Brewing up an ESB this week and wanted to run by my latest water profile I worked up for it. I tried the Amber Bitter profile for Brunwater last time for a special bitter and did not care for it. Looking at the Pale Ale profile (which I have used in AIPA’s before) and it seems a bit too over-mineralized for what I am looking for.
So, here is my adjusted water for this next one with a predicted 5.4 mash pH and RO water. 1.056 OG, 11-12 SRM, 45 IBU’s
61 ppm Ca
12 ppm Mg
30 ppm Na
130 ppm SO4
51 ppm Cl
These additions were made to help hit my target pH with the resulting adjusted levels above. Any thoughts or suggestions?
I think that looks good for an ESB with lower minerality. You may want to consider bumping the Cl a bit to boost the malt a little, but that’s your call. My ESB water profile looks pretty similar to yours, but with 100ppm Cl and 150ppm Sulphate (spelled with a “ph” since it’s an English ale )
I was considering bumping the sulfate a bit, but didn’t want it to accentuate the hops too much so that it totally overpowers the malt.

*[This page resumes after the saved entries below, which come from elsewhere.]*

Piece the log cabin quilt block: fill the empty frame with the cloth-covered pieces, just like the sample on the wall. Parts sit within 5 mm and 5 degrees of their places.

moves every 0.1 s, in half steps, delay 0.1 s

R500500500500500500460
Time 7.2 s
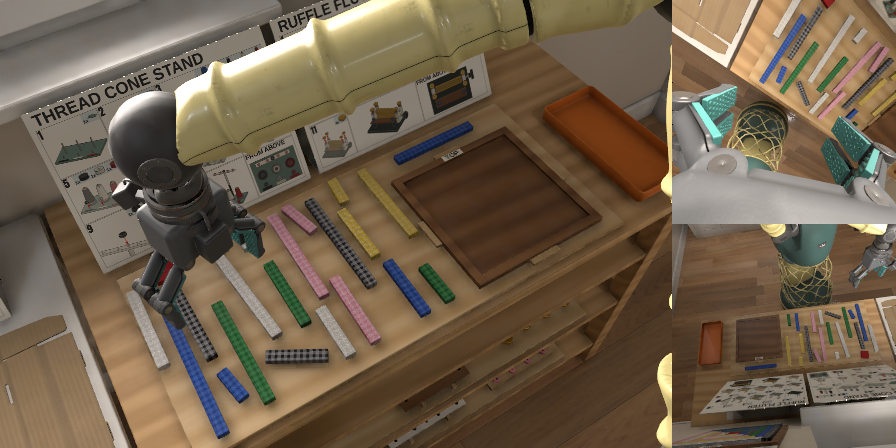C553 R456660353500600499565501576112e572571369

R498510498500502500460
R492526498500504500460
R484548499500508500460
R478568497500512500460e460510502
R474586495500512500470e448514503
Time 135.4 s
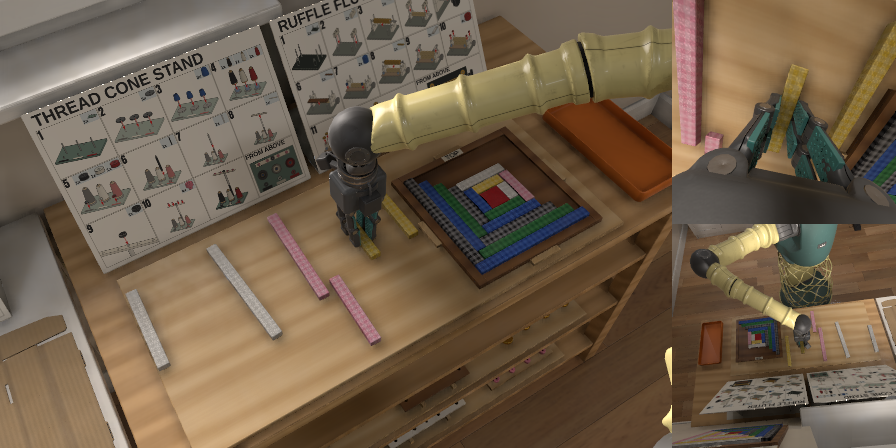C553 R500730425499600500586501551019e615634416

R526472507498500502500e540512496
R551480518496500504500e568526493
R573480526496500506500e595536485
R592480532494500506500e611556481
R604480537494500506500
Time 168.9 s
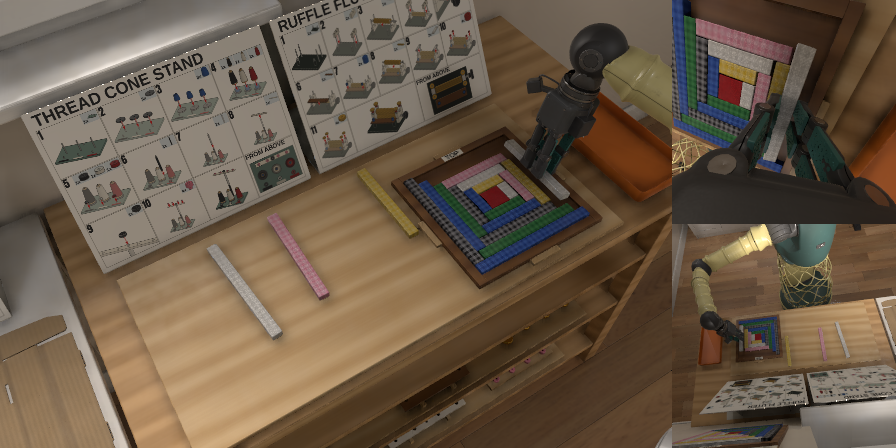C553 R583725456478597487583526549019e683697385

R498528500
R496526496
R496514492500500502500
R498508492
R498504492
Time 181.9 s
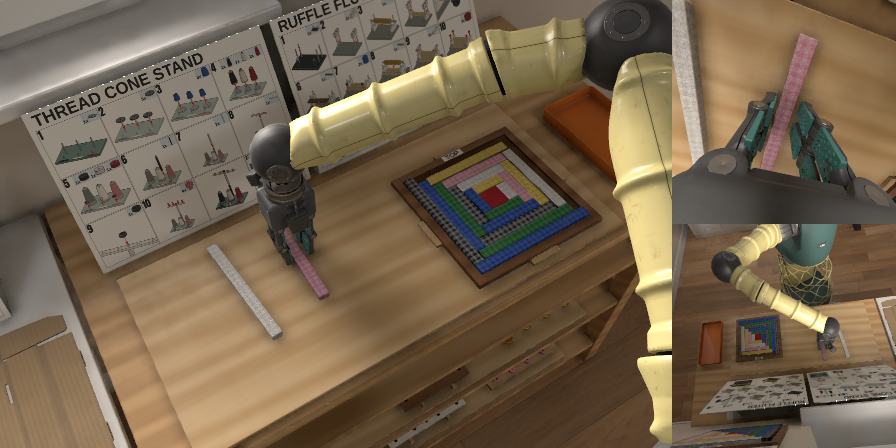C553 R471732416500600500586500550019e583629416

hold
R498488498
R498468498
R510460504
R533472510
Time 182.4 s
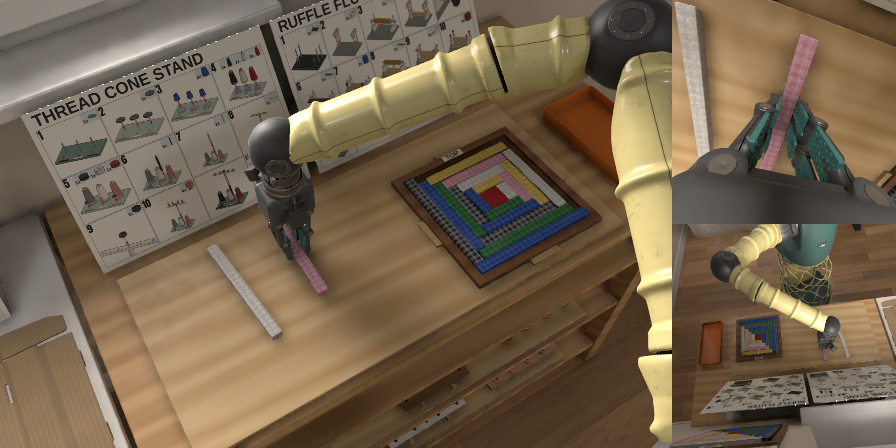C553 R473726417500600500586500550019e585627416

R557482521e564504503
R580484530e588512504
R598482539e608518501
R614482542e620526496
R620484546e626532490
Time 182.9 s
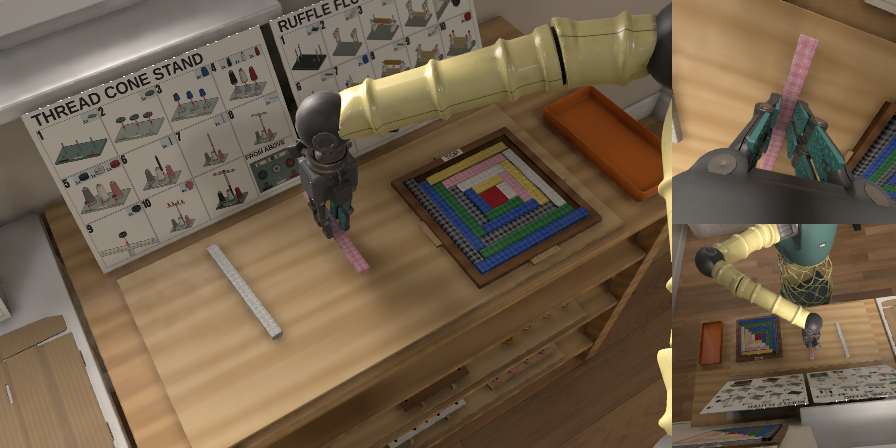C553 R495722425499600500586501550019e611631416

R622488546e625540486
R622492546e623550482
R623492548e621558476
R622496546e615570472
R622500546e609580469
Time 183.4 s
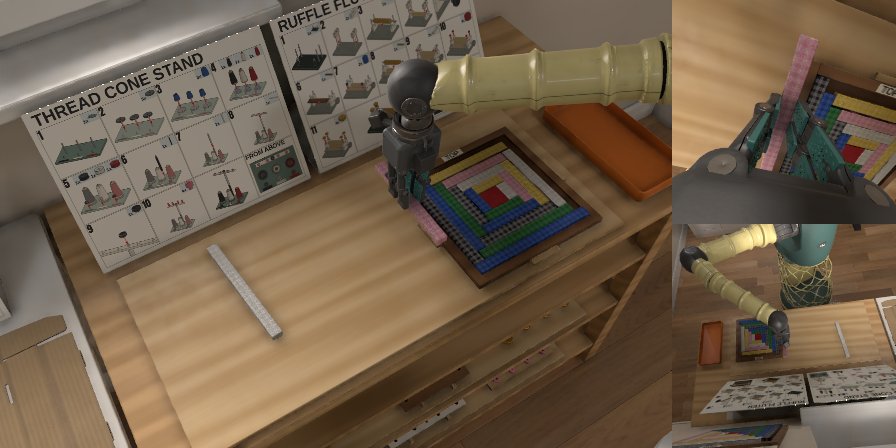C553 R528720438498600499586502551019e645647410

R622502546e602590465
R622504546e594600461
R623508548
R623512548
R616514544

I have about 45 IBU’s going into mine, how many IBU’s do you shoot for in your ESB with that sulfate level?
I find that the Bitter profiles work well with ESB’s, but there are some brewers from UK that feel that the mineral content (specifically chloride) is not high enough for their tastes. I have to admit that brewing with high sulfate and high chloride does impart a minerally flavor to the beer. If that is what you want, do boost the chloride over 100 ppm and keep the sulfate high too. If you prefer your beer to taste like beer, you may be happier with the Bitter profiles closer to their published values.